Lectura: «Los días perfectos». Jacobo Bergareche

Luis, un periodista cansado de su trabajo y su matrimonio, planea asistir a un congreso en Austin, Texas. El viaje es una mera coartada para encontrarse brevemente con Camila, quien se ha convertido en el único aliciente de su vida. Pero cuando está a punto de partir, recibe un mensaje suyo: «Dejémoslo aquí, quedémonos el recuerdo». Desconsolado y sin saber qué hacer en Austin, se refugia en un archivo de la universidad, donde se topa casualmente con unas cartas de William Faulkner a su amante Meta Carpenter. La lectura de esta larga correspondencia lo ayuda a reconstruir el recuerdo de su aventura amorosa y a reflexionar sobre su tedioso matrimonio, pero también a preguntarse cómo hay que vivir para lograr que cada día valga la pena. 

Con altas dosis de verdad y humor y una enorme fuerza narrativa, Jacobo Bergareche arrastra al lector en esta singular y cautivadora novela que explora de forma universal la fiebre del enamoramiento y la inevitable rutina de las relaciones de largo recorrido. Un libro cuya excepcional solidez y originalidad revelan la madurez literaria del autor.

(Contraportada de Ed. Libros del Asteroide)


Textos

Mientras escribo esto, me cabe la duda de si en realidad solo nos enamoramos de nosotros mismos enamorados, si lo que de verdad temo perder es la posibilidad de ser la persona que estaba enamorada de ti, esa persona que puede hacer, decir y sentir las cosas que hace, dice y siente una persona enamorada. Es una duda razonable, después de todo solo he pasado contigo siete días en total, o más exactamente, tres días, seguidos de un año de ausencia, y otros cuatro días, seguidos de otro año de una ausencia que debería haber terminado ayer mismo, con un épico reencuentro en un aeropuerto. Es preciso contar también el tiempo sin ti, porque también la ausencia le ha dado forma a lo nuestro, igual que el silencio se lo da a la música, y la sombra a la pintura.

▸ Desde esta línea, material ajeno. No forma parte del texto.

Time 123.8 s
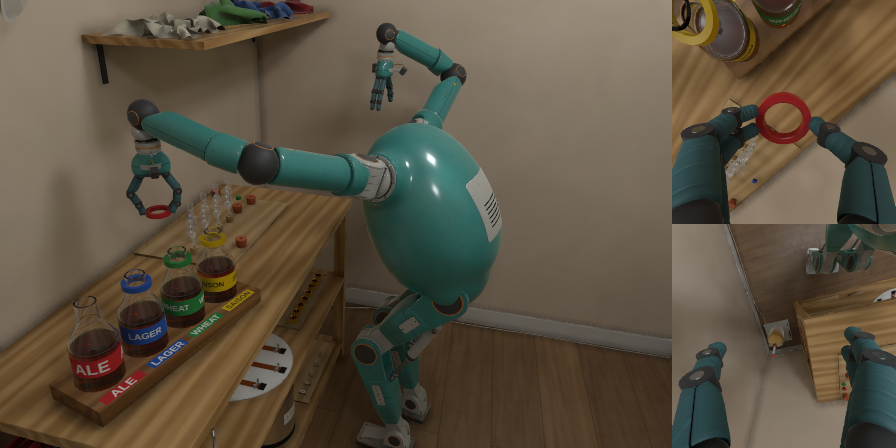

Es importante el disfraz. La etiqueta. Te permite ser otro, prepara para la ocasión, la distingue, nos da la oportunidad de elaborar un ritual, solemnizar un día cualquiera, convertirlo en un tiempo especial, nos hace hablar de otro modo, movernos con nuevos movimientos, acceder a la posibilidad de otro yo. Odio con una inquina profunda a esas personas que desprecian los trajes, las corbatas, la sotana, la mitra, el esmoquin, y que se visten igual en todas las situaciones para insistir en su campechanía, en su autenticidad. España está llena de una nueva generación de políticos que han hecho de los tejanos y la camisa de cuadros un uniforme para todas las ocasiones, el mensaje es: yo soy como vosotros, no me disfrazo, soy siempre igual, soy auténtico, no me elevo sobre la plebe con una corbata. No han entendido nada, son solo auténticos en su imbecilidad. Hay que disfrazarse en cuanto uno vea llegar la ocasión, transitar de un yo a un otro yo, hasta hallar el yo preciso para la ocasión, para hacer de la ocasión todo lo que la ocasión puede llegar a ser. El hábito hace al monje, es lo imprescindible para que el monje se crea que lo es y actúe como tal. Lo tengo claro desde pequeño, me acuerdo de ir al cuarto de mi hermana mayor cuando había salido y ponerme su ropa interior, una falda, y sentir que era otra persona y ponerme a bailar, a cantar, a posar ante el espejo y ser capaz de moverme y de hablar de otra manera. Me acuerdo también de ponerme el traje de monaguillo de mi primo, y sentir que podía hablar con Dios de tú a tú, y de ponerme el vestido de azafata de Iberia de mi tía un domingo, y de servir café a toda la familia como si estuviéramos volando a Nueva York. Todo empieza con un buen disfraz.


Me quedé sentado durante horas en la oscura y silenciosa sala de lectura del HRC, leyendo bajo una lámpara, una a una, todas las cartas de Bill a Meta, una correspondencia que, por lo que indican los matasellos, se extiende durante unos treinta años, hasta poco antes de la muerte de Bill, y que dibuja las curvas de una relación paralela que es el refugio donde sobrevivir a ese tedio del matrimonio que tan bien conocemos tú y yo. Faulkner parece vivir como un señorito andaluz en un pueblo de Misisipi llamado Oxford, y cuando necesita dinero (y oxígeno) le dice adiós a su mujer y se va a Los Ángeles a escribir guiones, allí trata de resolver en poco tiempo y con nulo entusiasmo, como mero trámite, esos guiones y de ese modo poder rascar todas las horas posibles para estar con Meta, la secretaria de Howard Hawks.